Another important provision will be set as a limit after which EFKA’s claims against businesses or self-employed people with insurance debt will be 10 years old. The provision follows the decision of the Supreme Court, which ruled that the 20-year statute of limitations, as defined Law of Katrugalos, is unconstitutional. In fact, as of 2027, the statute of limitations is considered to be after 5 years.

According with information from “K”, the regulation will define 10 years as the statute of limitations for EFKA claims, both broad and narrow. In practice, this means that if more than 10 years have passed from the moment the debt was incurred until the EFKA issued a certificate certifying this debt, then the additional 10 years expire. Since the Katrugalu Law also provides for a procedure for assessing debts by the Insurance Debt Collection Center (KEAO), the new regulation also establishes a 10-year period as the starting period of the limitation period from the date the debt is received. at the Center until the notice of the debtor and the commencement of the recovery procedure.

The mini-insurance bill is expected to be voted on in Parliament in the fall.

In order to harmonize what applies in KEAO with what applies AADEThere will also be a provision in the bill that would make the 12 fixed debt settlement payments become 24.

In addition, there will be uniform conditions for applying for a successive pension between EFKA and organizations outside it, such as TtE, EDOEAP, 4 compulsory occupational insurance funds and mutual funds.

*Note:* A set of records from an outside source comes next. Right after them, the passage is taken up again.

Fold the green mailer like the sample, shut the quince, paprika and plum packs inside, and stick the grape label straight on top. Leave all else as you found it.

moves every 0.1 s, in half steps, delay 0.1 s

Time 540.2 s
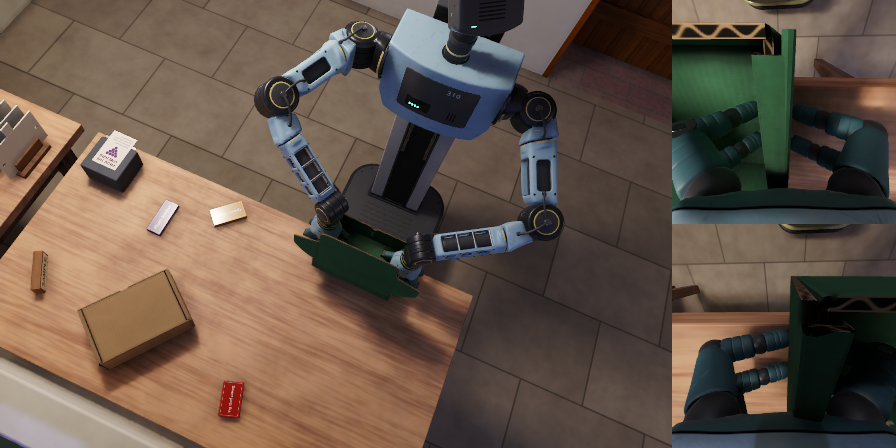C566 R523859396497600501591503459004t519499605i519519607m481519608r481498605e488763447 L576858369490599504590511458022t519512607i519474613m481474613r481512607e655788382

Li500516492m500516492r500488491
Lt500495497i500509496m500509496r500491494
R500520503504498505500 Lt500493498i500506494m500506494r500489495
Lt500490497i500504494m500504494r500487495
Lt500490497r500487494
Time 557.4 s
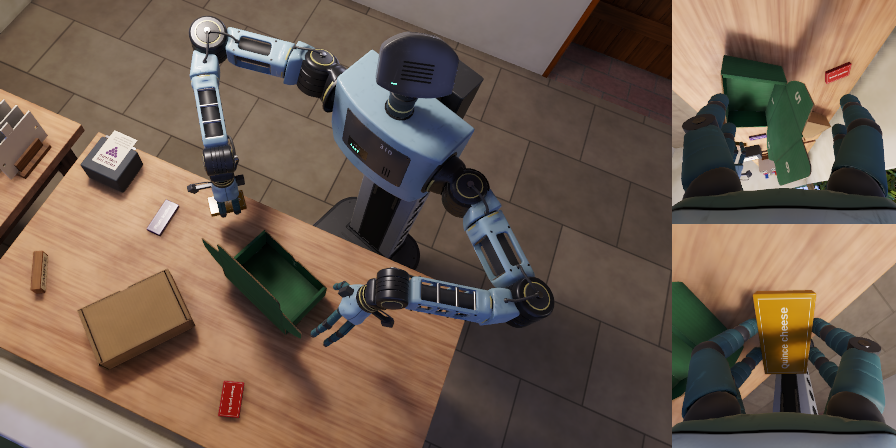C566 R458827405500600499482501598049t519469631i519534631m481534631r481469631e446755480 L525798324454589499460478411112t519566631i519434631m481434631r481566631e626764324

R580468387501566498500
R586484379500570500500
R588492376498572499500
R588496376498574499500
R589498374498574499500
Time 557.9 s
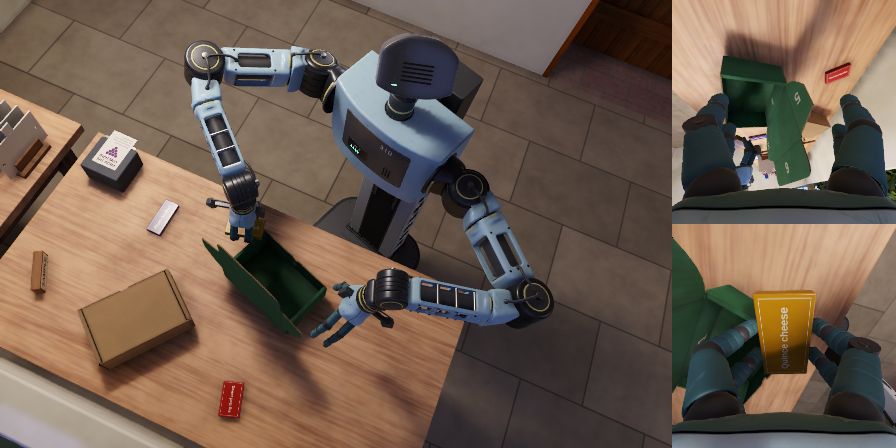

In practice, it will be stipulated that in order to apply at the last institution, there must be 1000 seals, of which 500 for the last 2 years instead of 1500 and 600 respectively. Also, according to with information from “K”the proposed measures include a positive intervention in the military and security forces insurance regime for a 5-year period of hostilities.

Providing respite for 150,000 insured persons

Postponement for more than 150,000 insured persons with debts to Insurance Debt Collection Center (KEAO) which have been created in recent years and mainly during the corona virus pandemic, it is assumed that the reserve, which will increase to 24 payments for the permanent repayment of debts, will give. In particular, according to experts, approximately 95,000 debtors, who, according to the KEAO data, were included in the 12th installment plan in the first quarter of 2022, will automatically fall into the 24th installment plan, as a result of which the amount of the monthly payment will be halved. Of course, there are still about 90,000 insured people who left the system in the first quarter of this year, and experts estimate that some of them, if premiums increase, will be able to join again. In any case, as today, the remaining “irregular” debtors can also join the permanent debt settlement.

The provision on the 10-year limitation period for debts, according to the Ministry of Labor, concerns debts of 250 million euros. These are debts for which measures were not taken in a timely manner to interrupt the limitation period, such as enforcement measures (auctions, etc.), both by EFCA and KEAO. Welfare experts note that the promoted intervention will pave the way to retirement for thousands of freelancers and self-employed people who, due to increasing debts to the EFKA, are unable to apply for a pension. With the statute of limitations for a significant part of the debts and as long as the remaining debt does not exceed 20,000 euros for professionals and 6,000 for farmers, the door to retirement will open.